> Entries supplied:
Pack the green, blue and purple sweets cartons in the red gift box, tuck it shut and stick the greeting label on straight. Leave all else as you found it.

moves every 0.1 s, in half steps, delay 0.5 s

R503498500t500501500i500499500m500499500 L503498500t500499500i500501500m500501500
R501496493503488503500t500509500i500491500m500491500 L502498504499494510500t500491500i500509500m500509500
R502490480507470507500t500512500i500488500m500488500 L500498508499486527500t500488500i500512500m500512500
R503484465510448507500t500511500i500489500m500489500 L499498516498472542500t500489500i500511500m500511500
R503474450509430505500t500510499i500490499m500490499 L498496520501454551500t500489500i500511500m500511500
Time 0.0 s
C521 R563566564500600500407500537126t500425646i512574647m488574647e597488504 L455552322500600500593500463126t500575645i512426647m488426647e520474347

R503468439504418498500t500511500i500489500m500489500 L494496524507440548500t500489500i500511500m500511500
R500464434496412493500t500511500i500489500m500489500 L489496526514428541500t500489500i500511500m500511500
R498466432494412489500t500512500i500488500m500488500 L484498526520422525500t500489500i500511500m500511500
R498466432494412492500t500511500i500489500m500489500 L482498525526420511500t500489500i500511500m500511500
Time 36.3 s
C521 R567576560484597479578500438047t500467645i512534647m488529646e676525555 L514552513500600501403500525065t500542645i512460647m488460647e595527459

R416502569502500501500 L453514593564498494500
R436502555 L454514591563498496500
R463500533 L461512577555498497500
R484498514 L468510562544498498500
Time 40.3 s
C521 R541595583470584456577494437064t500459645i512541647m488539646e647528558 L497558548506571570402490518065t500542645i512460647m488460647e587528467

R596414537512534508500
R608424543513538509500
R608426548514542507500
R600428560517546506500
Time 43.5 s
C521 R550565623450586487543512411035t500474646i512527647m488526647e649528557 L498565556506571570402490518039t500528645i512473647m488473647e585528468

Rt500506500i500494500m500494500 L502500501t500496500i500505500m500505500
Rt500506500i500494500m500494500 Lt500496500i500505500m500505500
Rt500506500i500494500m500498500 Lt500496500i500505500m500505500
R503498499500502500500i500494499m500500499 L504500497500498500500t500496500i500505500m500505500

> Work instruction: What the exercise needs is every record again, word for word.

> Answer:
Pack the green, blue and purple sweets cartons in the red gift box, tuck it shut and stick the greeting label on straight. Leave all else as you found it.

moves every 0.1 s, in half steps, delay 0.5 s

R503498500t500501500i500499500m500499500 L503498500t500499500i500501500m500501500
R501496493503488503500t500509500i500491500m500491500 L502498504499494510500t500491500i500509500m500509500
R502490480507470507500t500512500i500488500m500488500 L500498508499486527500t500488500i500512500m500512500
R503484465510448507500t500511500i500489500m500489500 L499498516498472542500t500489500i500511500m500511500
R503474450509430505500t500510499i500490499m500490499 L498496520501454551500t500489500i500511500m500511500
Time 0.0 s
C521 R563566564500600500407500537126t500425646i512574647m488574647e597488504 L455552322500600500593500463126t500575645i512426647m488426647e520474347

R503468439504418498500t500511500i500489500m500489500 L494496524507440548500t500489500i500511500m500511500
R500464434496412493500t500511500i500489500m500489500 L489496526514428541500t500489500i500511500m500511500
R498466432494412489500t500512500i500488500m500488500 L484498526520422525500t500489500i500511500m500511500
R498466432494412492500t500511500i500489500m500489500 L482498525526420511500t500489500i500511500m500511500
Time 36.3 s
C521 R567576560484597479578500438047t500467645i512534647m488529646e676525555 L514552513500600501403500525065t500542645i512460647m488460647e595527459

R416502569502500501500 L453514593564498494500
R436502555 L454514591563498496500
R463500533 L461512577555498497500
R484498514 L468510562544498498500
Time 40.3 s
C521 R541595583470584456577494437064t500459645i512541647m488539646e647528558 L497558548506571570402490518065t500542645i512460647m488460647e587528467

R596414537512534508500
R608424543513538509500
R608426548514542507500
R600428560517546506500
Time 43.5 s
C521 R550565623450586487543512411035t500474646i512527647m488526647e649528557 L498565556506571570402490518039t500528645i512473647m488473647e585528468

Rt500506500i500494500m500494500 L502500501t500496500i500505500m500505500
Rt500506500i500494500m500494500 Lt500496500i500505500m500505500
Rt500506500i500494500m500498500 Lt500496500i500505500m500505500
R503498499500502500500i500494499m500500499 L504500497500498500500t500496500i500505500m500505500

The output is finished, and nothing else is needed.